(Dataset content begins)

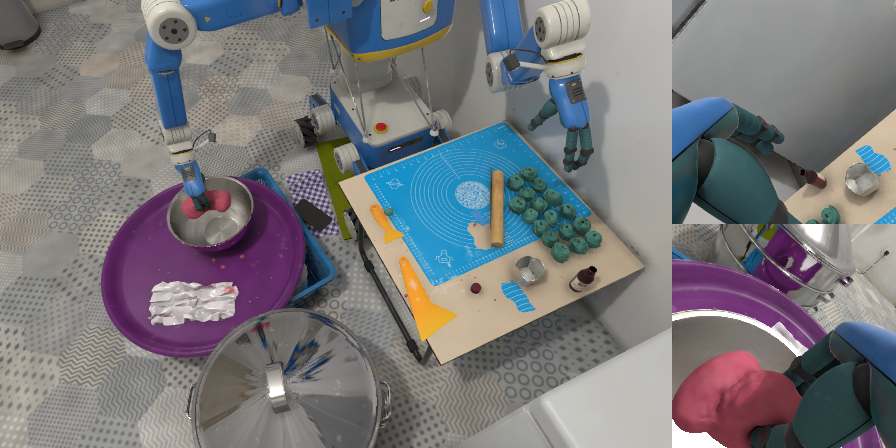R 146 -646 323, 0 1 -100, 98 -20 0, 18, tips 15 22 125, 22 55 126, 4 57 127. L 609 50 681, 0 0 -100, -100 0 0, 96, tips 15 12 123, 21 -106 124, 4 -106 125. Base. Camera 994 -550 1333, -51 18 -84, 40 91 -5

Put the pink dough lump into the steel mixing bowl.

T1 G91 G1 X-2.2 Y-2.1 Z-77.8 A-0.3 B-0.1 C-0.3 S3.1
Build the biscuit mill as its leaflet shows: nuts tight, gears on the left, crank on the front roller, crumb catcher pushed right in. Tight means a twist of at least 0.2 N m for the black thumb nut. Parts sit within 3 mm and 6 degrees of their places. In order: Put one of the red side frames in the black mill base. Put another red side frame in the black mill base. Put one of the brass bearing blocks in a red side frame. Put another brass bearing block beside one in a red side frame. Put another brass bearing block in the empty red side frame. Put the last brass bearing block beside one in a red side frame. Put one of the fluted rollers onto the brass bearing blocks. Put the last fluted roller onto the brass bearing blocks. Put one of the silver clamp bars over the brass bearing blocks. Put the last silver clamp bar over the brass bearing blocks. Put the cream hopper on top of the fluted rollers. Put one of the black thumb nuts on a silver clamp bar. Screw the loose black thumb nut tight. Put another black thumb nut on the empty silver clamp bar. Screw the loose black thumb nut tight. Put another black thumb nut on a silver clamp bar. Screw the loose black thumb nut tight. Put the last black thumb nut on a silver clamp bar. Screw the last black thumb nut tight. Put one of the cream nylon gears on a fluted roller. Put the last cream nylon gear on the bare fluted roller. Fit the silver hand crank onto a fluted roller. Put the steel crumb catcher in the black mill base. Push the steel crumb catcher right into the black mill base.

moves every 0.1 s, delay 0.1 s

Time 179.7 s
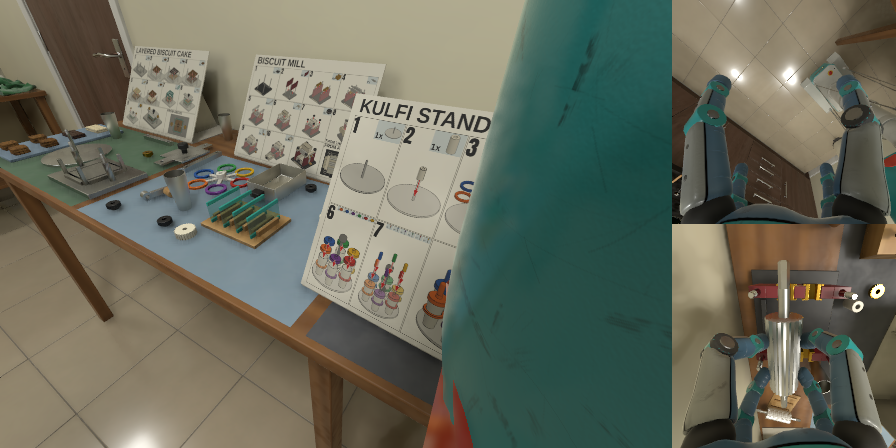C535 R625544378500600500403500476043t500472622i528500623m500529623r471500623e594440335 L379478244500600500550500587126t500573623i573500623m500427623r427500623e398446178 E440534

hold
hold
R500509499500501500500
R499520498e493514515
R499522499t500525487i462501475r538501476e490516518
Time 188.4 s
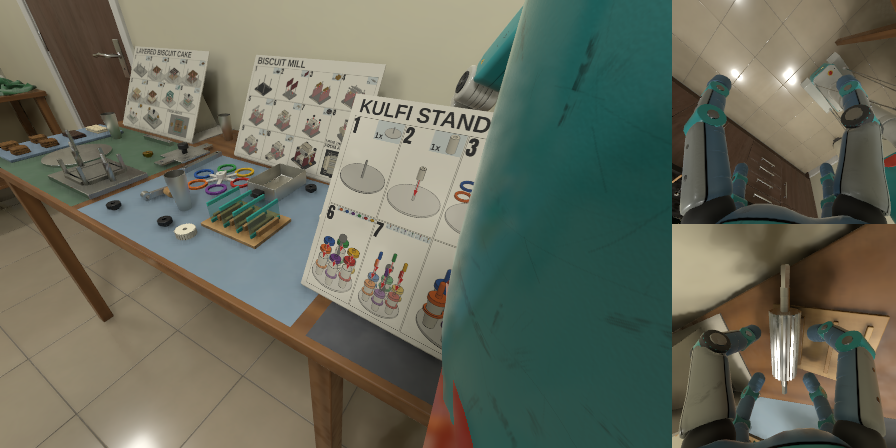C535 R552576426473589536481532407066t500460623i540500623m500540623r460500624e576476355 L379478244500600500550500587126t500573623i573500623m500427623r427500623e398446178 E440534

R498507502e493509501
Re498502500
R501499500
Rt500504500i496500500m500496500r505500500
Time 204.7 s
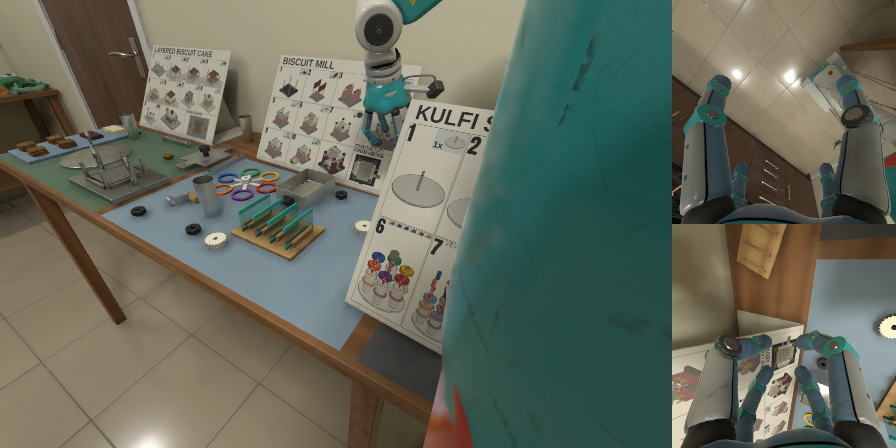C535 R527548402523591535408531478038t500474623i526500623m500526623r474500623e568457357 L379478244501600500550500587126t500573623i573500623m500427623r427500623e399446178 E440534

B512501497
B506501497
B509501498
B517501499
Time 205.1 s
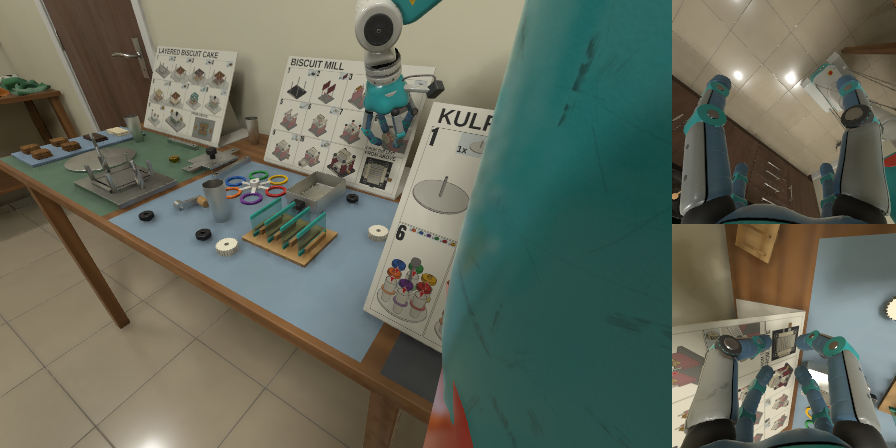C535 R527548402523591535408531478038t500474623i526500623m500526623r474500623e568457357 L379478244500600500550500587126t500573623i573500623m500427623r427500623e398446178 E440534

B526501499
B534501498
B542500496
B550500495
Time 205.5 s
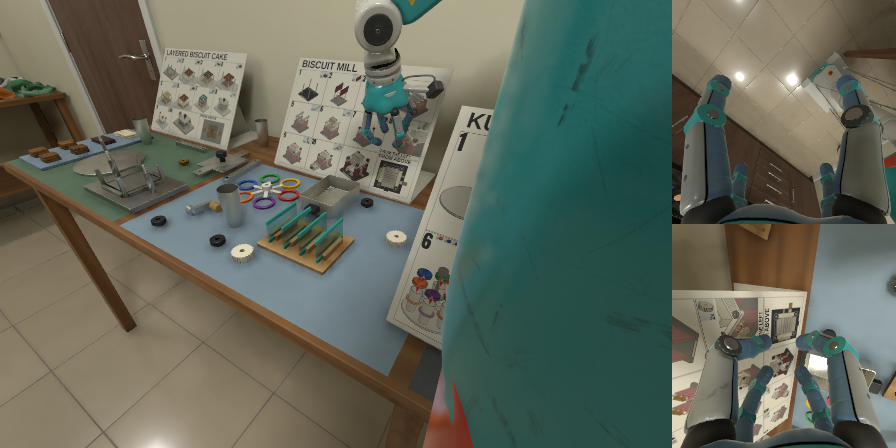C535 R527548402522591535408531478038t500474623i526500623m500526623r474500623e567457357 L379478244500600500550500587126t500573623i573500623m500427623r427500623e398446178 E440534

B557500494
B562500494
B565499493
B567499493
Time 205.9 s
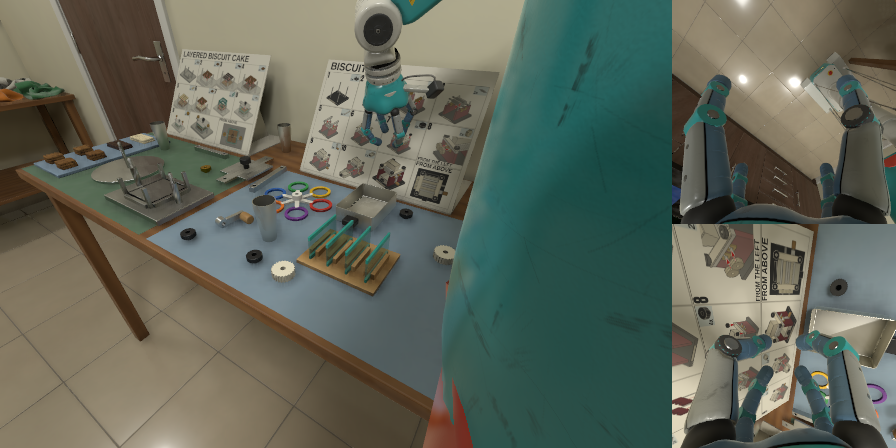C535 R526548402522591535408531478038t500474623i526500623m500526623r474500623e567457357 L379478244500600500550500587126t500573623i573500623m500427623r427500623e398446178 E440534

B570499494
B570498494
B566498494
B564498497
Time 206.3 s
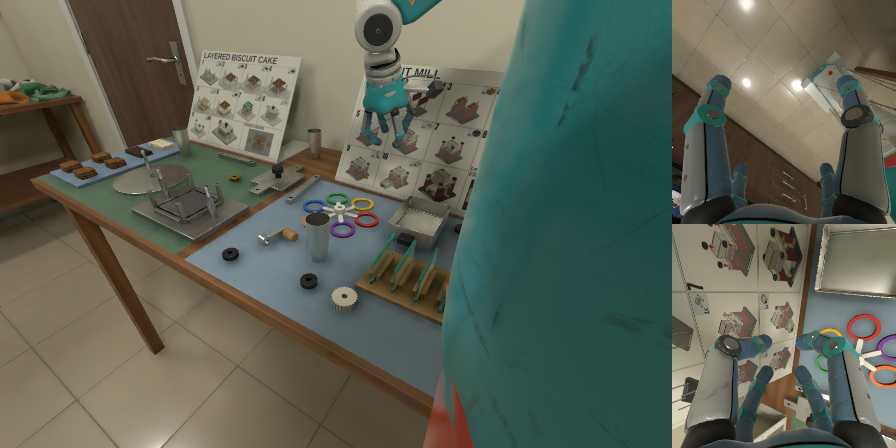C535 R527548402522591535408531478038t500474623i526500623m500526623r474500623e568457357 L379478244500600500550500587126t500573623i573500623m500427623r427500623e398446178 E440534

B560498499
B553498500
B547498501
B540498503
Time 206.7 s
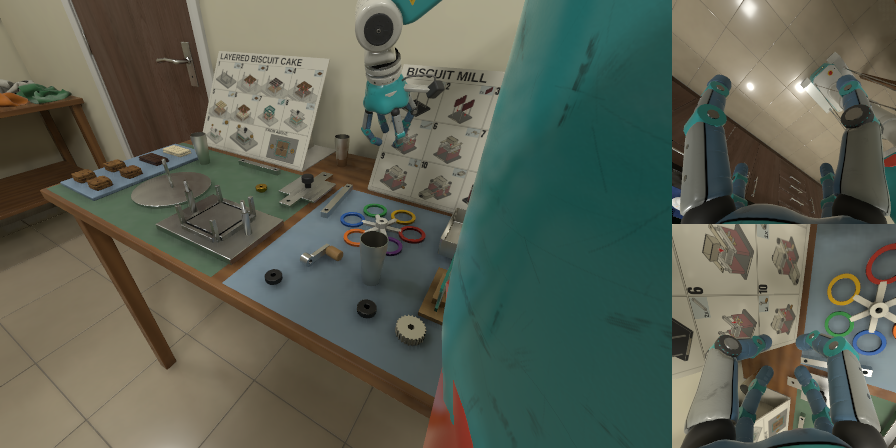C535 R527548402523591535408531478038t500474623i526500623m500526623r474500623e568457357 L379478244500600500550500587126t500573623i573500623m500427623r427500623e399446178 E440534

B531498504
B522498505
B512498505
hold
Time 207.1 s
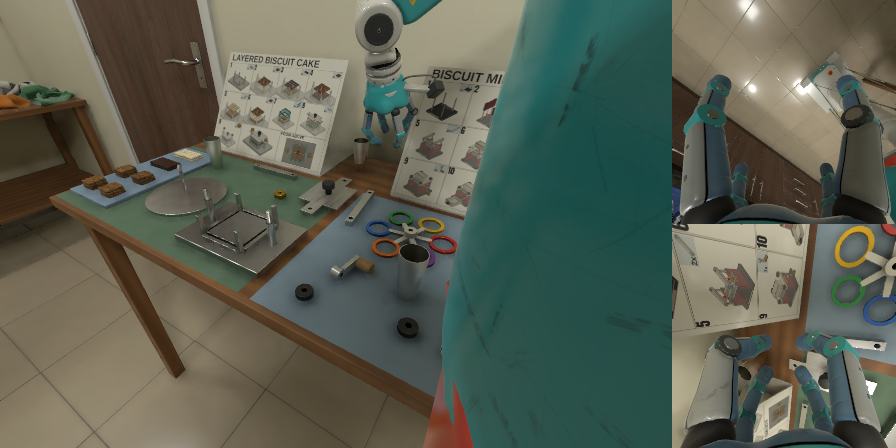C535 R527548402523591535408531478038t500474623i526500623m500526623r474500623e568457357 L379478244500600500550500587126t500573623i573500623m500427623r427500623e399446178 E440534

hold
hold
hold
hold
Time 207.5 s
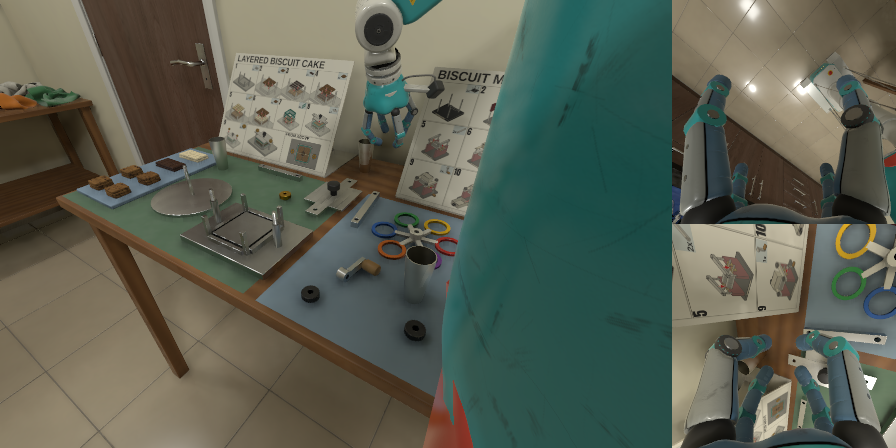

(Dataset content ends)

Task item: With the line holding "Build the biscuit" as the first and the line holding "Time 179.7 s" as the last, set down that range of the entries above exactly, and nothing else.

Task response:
Build the biscuit mill as its leaflet shows: nuts tight, gears on the left, crank on the front roller, crumb catcher pushed right in. Tight means a twist of at least 0.2 N m for the black thumb nut. Parts sit within 3 mm and 6 degrees of their places. In order: Put one of the red side frames in the black mill base. Put another red side frame in the black mill base. Put one of the brass bearing blocks in a red side frame. Put another brass bearing block beside one in a red side frame. Put another brass bearing block in the empty red side frame. Put the last brass bearing block beside one in a red side frame. Put one of the fluted rollers onto the brass bearing blocks. Put the last fluted roller onto the brass bearing blocks. Put one of the silver clamp bars over the brass bearing blocks. Put the last silver clamp bar over the brass bearing blocks. Put the cream hopper on top of the fluted rollers. Put one of the black thumb nuts on a silver clamp bar. Screw the loose black thumb nut tight. Put another black thumb nut on the empty silver clamp bar. Screw the loose black thumb nut tight. Put another black thumb nut on a silver clamp bar. Screw the loose black thumb nut tight. Put the last black thumb nut on a silver clamp bar. Screw the last black thumb nut tight. Put one of the cream nylon gears on a fluted roller. Put the last cream nylon gear on the bare fluted roller. Fit the silver hand crank onto a fluted roller. Put the steel crumb catcher in the black mill base. Push the steel crumb catcher right into the black mill base.

moves every 0.1 s, delay 0.1 s

Time 179.7 s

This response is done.